Therapy Group of DC
You moved to DC for the job you wanted. You ended the relationship that wasn’t working. You got the promotion you earned. On paper, these are good things — the kind of life changes other people would celebrate. So why do you feel unmoored? Like you’re walking around in someone else’s life?
Life transitions — even positive ones — can shake your sense of who you are. The career change that was supposed to feel exciting leaves you questioning your identity. The move to a new city that represented a fresh start leaves you lonely and disconnected. The relationship ending that you knew was right still leaves you grieving what you thought your life would be.
At Therapy Group of DC, our therapists specialize in helping people navigate life transitions — the anticipated and the unexpected, the chosen and the forced. We use psychodynamic, existential, and acceptance-based approaches to help you understand not just what’s changing, but why change feels so destabilizing — and how to move through it without losing yourself.

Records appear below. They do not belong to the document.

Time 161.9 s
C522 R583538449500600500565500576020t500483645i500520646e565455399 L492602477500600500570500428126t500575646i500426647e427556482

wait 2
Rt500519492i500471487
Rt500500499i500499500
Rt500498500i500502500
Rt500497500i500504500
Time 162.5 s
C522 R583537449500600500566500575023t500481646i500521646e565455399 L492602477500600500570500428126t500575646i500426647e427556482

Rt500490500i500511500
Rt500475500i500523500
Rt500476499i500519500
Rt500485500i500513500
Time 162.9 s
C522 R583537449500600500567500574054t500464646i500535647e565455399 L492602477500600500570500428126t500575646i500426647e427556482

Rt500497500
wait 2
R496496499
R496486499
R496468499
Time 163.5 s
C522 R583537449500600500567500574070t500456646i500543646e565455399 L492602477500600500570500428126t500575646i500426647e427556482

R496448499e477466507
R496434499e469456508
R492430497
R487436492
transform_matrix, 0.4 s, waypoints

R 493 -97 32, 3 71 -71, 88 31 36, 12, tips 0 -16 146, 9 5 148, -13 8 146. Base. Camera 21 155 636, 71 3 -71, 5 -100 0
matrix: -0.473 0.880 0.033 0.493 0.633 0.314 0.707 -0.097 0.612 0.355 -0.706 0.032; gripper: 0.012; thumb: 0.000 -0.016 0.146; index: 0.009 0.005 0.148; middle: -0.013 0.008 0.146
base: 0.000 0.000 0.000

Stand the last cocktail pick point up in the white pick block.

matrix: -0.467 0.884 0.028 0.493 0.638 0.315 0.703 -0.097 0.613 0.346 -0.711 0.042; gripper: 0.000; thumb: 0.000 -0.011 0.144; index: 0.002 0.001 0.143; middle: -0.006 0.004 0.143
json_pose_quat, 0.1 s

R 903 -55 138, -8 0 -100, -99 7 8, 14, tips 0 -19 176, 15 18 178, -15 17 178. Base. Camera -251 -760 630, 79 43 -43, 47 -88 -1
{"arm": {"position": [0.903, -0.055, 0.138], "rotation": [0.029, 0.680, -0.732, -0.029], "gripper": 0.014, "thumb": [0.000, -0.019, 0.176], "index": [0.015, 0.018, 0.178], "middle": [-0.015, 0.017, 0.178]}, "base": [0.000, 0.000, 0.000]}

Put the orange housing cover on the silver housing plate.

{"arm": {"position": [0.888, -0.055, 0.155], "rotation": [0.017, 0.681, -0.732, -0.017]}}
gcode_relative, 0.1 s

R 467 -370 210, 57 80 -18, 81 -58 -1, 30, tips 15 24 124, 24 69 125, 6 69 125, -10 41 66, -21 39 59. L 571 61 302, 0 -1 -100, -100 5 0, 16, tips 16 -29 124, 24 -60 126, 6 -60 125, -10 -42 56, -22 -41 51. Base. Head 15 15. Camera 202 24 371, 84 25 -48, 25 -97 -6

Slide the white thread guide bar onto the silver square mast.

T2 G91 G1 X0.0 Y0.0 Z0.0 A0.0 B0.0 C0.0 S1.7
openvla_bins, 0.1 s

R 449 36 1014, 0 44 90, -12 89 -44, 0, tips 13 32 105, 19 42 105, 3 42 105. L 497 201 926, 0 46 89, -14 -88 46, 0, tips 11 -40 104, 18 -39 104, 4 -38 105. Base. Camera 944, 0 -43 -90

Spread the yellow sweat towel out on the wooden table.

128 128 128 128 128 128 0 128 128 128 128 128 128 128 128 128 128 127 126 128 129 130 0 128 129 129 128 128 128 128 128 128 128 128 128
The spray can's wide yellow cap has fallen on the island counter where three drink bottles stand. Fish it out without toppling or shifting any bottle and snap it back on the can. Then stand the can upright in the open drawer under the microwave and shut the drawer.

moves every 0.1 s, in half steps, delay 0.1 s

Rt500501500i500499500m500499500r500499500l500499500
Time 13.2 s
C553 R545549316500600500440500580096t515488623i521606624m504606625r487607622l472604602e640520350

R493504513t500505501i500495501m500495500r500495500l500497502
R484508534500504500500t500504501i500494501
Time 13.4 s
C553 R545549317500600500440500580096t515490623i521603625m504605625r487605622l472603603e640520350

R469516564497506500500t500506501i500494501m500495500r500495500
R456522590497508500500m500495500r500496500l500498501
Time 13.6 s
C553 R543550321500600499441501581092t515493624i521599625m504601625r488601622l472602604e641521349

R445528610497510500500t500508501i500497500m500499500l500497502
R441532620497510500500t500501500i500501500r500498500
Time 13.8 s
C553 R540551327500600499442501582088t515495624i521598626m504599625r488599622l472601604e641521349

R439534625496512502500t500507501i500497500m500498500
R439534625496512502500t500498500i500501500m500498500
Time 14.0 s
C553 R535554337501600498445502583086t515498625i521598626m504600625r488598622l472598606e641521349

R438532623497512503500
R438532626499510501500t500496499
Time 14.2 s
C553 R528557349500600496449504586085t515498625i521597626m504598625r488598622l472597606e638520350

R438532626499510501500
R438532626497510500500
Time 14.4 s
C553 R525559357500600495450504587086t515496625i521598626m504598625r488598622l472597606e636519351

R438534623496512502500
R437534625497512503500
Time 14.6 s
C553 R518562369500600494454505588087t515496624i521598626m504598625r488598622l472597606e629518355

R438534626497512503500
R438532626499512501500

You’re not falling apart. You’re experiencing what happens when the structures that organized your daily life suddenly shift — and your brain, your relationships, and your sense of self all have to recalibrate. Life transition therapy gives you a space to do that recalibration with support, rather than white-knuckling it alone.
We see a lot of people who come in saying some version of “I should be handling this better.” The truth is, major life transitions are legitimately hard — even when you chose them. Most of our clients are high-functioning professionals who manage everything well until the ground shifts. That’s not weakness. That’s being human.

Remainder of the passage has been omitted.